Dalam waktu seminggu sejak kedatangannya di negri Sultan Bolkiah, ia selalu dimarahi majikannya, karena sang majikan tidak cocok dengan cara kerjanya yang lamban, dan tidak sekuat orang-orang India. Sang majikan ngotot, mau memulangkan dia. Katanya, ia rugi mengambil pekerja semacam itu.

***

Pagi hari, matahari baru beranjak naik. Jam juga belum menunjukan pukul enam pagi. Laki-laki itu dengan sapu lidi yang nyaris habis karena seringnya dipakai, masih mengumpulkan beberapa kertas bekas mainan anak majikannya.

Hari itu adalah hari terahir dia tinggal di tempat majikannya. Sebab ia harus pulang ke tanah air, karena ia dinilai tidak mampu bekerja di rumah majikan yang mempunyai usaha ‘grass cutting’ atau potong rumput tersebut.

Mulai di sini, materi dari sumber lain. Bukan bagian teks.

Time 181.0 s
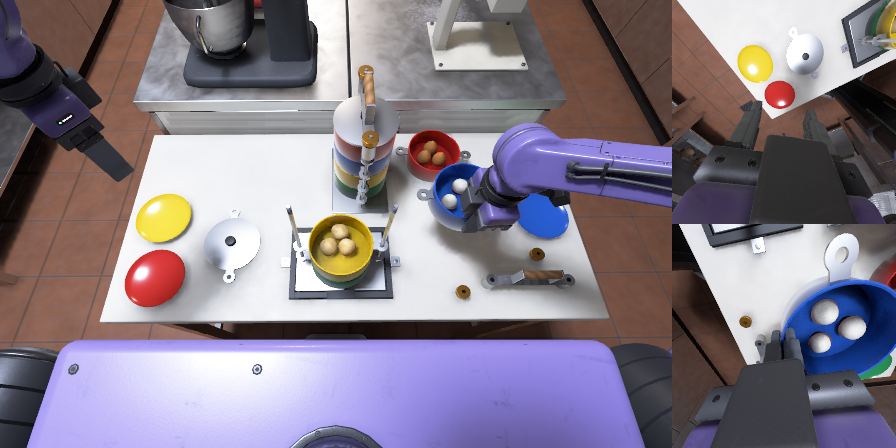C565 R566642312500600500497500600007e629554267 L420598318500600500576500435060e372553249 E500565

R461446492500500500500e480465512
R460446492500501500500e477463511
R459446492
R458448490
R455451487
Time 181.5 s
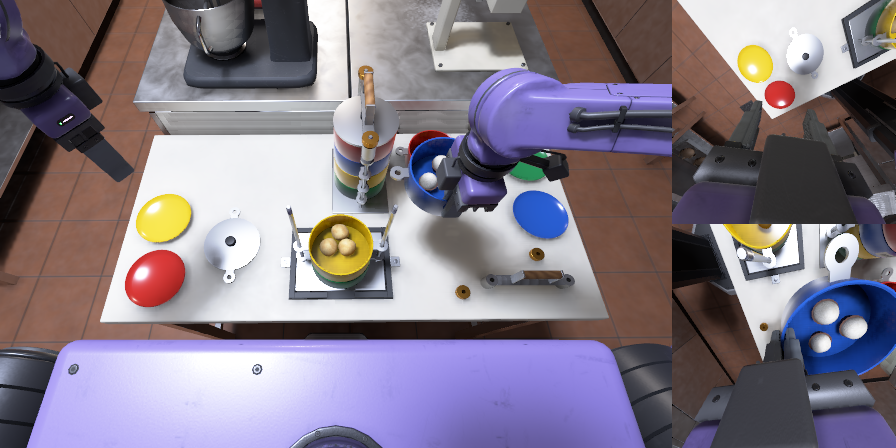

Laki-laki itu sudah menyerahkan nasib sepenuhnya kepada sang pemilik alam ini, jika ia harus pulang ke Indonesia alias dikembalikan. Yang jelas, ia akan menuntut balik PJTKI yang memberangkatkannya. Karena kebanyakan janjinya, bohong belaka.

Malam hari ia sudah mengemas barang-barang yang akan dibawanya pulang. Dalam bayangan, orang tuanya sudah pasti amat kecewa dan sudah barang tentu akan sangat marah, jika ia pulang kampung tanpa membawa hasil. Hutangnya kepada salah seorang saudaranya belum bisa ia kembalikan. Dalam benak, satu-satunya jalan agar bisa mengembalikan hutang adalah dengan menjual sawahnya untuk mengembalikan pinjaman uang yang ia gunakan untuk berangkat.

Selain itu, ia sudah pasti akan menanggung beban mental yang cukup dalam. Sebab perginya merantau ke luar negri tidak berhasil, seperti orang-orang lain di kampungnya. Ia makin gelisah jika mengingat itu semua.

Sambil membersihkan lantai, sayup-sayup ia membaca surat Yassin. Ia menyenangi gaya bacaannnya imam masjid Nabawi. Suaranya yang sedikit indah itu, sempat masuk telinga majikannya yang baru turun dari lantai dua.

“Kamu hapal surat Yassin?”
Tanyanya. Ia menjawab dengan nada yang juga amat lirih dan tak bersemangat.
“Hapal sih tidak, tapi ada beberapa ayat dari awal yang bisa saya baca tanpa harus membaca teks.”

Majikannya mencoba mengetes dia. Ternyata sang majikan tertarik sekali dengan gaya dan suaranya yang mirip Syeih di Mekkah tersebut. Saat itu juga, entah ada angin apa, sang majikan menarik kata-katanya tempo hari, soal pemulangan dirinya ke tanah air.

“Oke, kamu tak jadi saya antar pulang. Mulai malam nanti kamu ajari Al Qur’an anak-anak saya.”

Seketika, wajah laki-laki itu amat cerah dan diperkenankan untuk ikut kembali bekerja. Anehnya, oleh sang majikan dibiarkan bekerja semampunya. Tidak harus seperti bekerjanya orang-orang India, yang tahan terhadap udara dan temperatur panas seperti kala mereka masih di daratan Asia Selatan sana.

Laki-laki itu cukup gembira sekali mendengar keterangan dari majikannya. Malam harinya ia mengajar keluarganya membaca dan menulis Al Qur’an. Bahkan tak jarang ia juga diminta untuk membacakan beberapa nash Al Qur’an atau hadits Nabi.

Ia sempat berpikir, seandainya dalam suasana seperti itu ia tidak membaca al Qur’an, tapi mendendangkan lagu-lagu pop misalnya, belum tentu hati majikannya akan berbalik sembilan puluh derajat. Bayangannya akan menjual tanah warisan orang tuanya, untuk mengembalikan utang, sirna sudah oleh murottal gaya imam masjid Nabawi. Al Qur’an selalu membawa berkah kepada siapa saja yang membacanya.